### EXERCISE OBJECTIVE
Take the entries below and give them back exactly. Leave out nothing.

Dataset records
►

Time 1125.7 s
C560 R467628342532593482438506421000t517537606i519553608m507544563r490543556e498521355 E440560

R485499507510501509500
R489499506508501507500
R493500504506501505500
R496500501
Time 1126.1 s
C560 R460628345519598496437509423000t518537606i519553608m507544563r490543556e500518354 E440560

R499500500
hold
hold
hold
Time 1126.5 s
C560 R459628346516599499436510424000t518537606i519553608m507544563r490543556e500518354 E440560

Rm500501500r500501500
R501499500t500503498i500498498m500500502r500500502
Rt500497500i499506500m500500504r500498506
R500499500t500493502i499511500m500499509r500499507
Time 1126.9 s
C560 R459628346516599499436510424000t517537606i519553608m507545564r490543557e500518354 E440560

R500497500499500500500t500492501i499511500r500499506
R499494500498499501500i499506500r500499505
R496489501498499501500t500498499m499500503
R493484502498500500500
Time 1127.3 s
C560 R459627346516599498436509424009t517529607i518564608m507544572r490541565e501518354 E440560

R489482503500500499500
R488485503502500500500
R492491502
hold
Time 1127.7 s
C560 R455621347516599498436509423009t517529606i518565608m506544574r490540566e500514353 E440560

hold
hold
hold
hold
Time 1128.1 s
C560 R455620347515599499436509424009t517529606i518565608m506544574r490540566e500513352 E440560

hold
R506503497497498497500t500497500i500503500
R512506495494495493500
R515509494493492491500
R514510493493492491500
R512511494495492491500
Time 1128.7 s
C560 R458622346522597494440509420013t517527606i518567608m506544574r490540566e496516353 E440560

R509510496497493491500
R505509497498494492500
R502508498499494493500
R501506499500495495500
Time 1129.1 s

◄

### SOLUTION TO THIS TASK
Time 1125.7 s
C560 R467628342532593482438506421000t517537606i519553608m507544563r490543556e498521355 E440560

R485499507510501509500
R489499506508501507500
R493500504506501505500
R496500501
Time 1126.1 s
C560 R460628345519598496437509423000t518537606i519553608m507544563r490543556e500518354 E440560

R499500500
hold
hold
hold
Time 1126.5 s
C560 R459628346516599499436510424000t518537606i519553608m507544563r490543556e500518354 E440560

Rm500501500r500501500
R501499500t500503498i500498498m500500502r500500502
Rt500497500i499506500m500500504r500498506
R500499500t500493502i499511500m500499509r500499507
Time 1126.9 s
C560 R459628346516599499436510424000t517537606i519553608m507545564r490543557e500518354 E440560

R500497500499500500500t500492501i499511500r500499506
R499494500498499501500i499506500r500499505
R496489501498499501500t500498499m499500503
R493484502498500500500
Time 1127.3 s
C560 R459627346516599498436509424009t517529607i518564608m507544572r490541565e501518354 E440560

R489482503500500499500
R488485503502500500500
R492491502
hold
Time 1127.7 s
C560 R455621347516599498436509423009t517529606i518565608m506544574r490540566e500514353 E440560

hold
hold
hold
hold
Time 1128.1 s
C560 R455620347515599499436509424009t517529606i518565608m506544574r490540566e500513352 E440560

hold
R506503497497498497500t500497500i500503500
R512506495494495493500
R515509494493492491500
R514510493493492491500
R512511494495492491500
Time 1128.7 s
C560 R458622346522597494440509420013t517527606i518567608m506544574r490540566e496516353 E440560

R509510496497493491500
R505509497498494492500
R502508498499494493500
R501506499500495495500
Time 1129.1 s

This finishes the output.